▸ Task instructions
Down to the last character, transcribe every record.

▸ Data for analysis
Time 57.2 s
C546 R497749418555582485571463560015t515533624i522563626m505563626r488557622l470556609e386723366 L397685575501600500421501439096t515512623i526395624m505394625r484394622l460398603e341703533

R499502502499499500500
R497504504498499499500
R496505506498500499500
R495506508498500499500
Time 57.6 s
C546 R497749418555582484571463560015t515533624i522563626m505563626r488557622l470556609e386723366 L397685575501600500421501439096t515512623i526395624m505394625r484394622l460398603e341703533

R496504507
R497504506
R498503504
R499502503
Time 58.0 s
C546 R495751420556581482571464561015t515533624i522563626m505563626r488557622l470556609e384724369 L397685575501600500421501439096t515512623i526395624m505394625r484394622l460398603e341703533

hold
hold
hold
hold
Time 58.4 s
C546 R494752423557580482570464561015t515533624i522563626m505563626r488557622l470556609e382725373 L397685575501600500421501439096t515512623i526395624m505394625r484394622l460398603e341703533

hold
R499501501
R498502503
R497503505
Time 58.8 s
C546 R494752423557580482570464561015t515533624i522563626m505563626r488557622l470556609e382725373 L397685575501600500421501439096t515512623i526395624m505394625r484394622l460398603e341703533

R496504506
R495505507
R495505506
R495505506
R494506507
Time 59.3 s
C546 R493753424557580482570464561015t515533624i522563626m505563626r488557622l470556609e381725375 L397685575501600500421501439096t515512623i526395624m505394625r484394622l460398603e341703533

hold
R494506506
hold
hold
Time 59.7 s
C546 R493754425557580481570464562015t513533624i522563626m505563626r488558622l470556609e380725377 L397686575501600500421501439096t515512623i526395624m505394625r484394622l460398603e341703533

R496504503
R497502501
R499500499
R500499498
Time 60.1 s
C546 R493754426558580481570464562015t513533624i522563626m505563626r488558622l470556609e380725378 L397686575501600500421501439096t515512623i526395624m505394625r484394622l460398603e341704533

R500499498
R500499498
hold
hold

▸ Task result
Time 57.2 s
C546 R497749418555582485571463560015t515533624i522563626m505563626r488557622l470556609e386723366 L397685575501600500421501439096t515512623i526395624m505394625r484394622l460398603e341703533

R499502502499499500500
R497504504498499499500
R496505506498500499500
R495506508498500499500
Time 57.6 s
C546 R497749418555582484571463560015t515533624i522563626m505563626r488557622l470556609e386723366 L397685575501600500421501439096t515512623i526395624m505394625r484394622l460398603e341703533

R496504507
R497504506
R498503504
R499502503
Time 58.0 s
C546 R495751420556581482571464561015t515533624i522563626m505563626r488557622l470556609e384724369 L397685575501600500421501439096t515512623i526395624m505394625r484394622l460398603e341703533

hold
hold
hold
hold
Time 58.4 s
C546 R494752423557580482570464561015t515533624i522563626m505563626r488557622l470556609e382725373 L397685575501600500421501439096t515512623i526395624m505394625r484394622l460398603e341703533

hold
R499501501
R498502503
R497503505
Time 58.8 s
C546 R494752423557580482570464561015t515533624i522563626m505563626r488557622l470556609e382725373 L397685575501600500421501439096t515512623i526395624m505394625r484394622l460398603e341703533

R496504506
R495505507
R495505506
R495505506
R494506507
Time 59.3 s
C546 R493753424557580482570464561015t515533624i522563626m505563626r488557622l470556609e381725375 L397685575501600500421501439096t515512623i526395624m505394625r484394622l460398603e341703533

hold
R494506506
hold
hold
Time 59.7 s
C546 R493754425557580481570464562015t513533624i522563626m505563626r488558622l470556609e380725377 L397686575501600500421501439096t515512623i526395624m505394625r484394622l460398603e341703533

R496504503
R497502501
R499500499
R500499498
Time 60.1 s
C546 R493754426558580481570464562015t513533624i522563626m505563626r488558622l470556609e380725378 L397686575501600500421501439096t515512623i526395624m505394625r484394622l460398603e341704533

R500499498
R500499498
hold
hold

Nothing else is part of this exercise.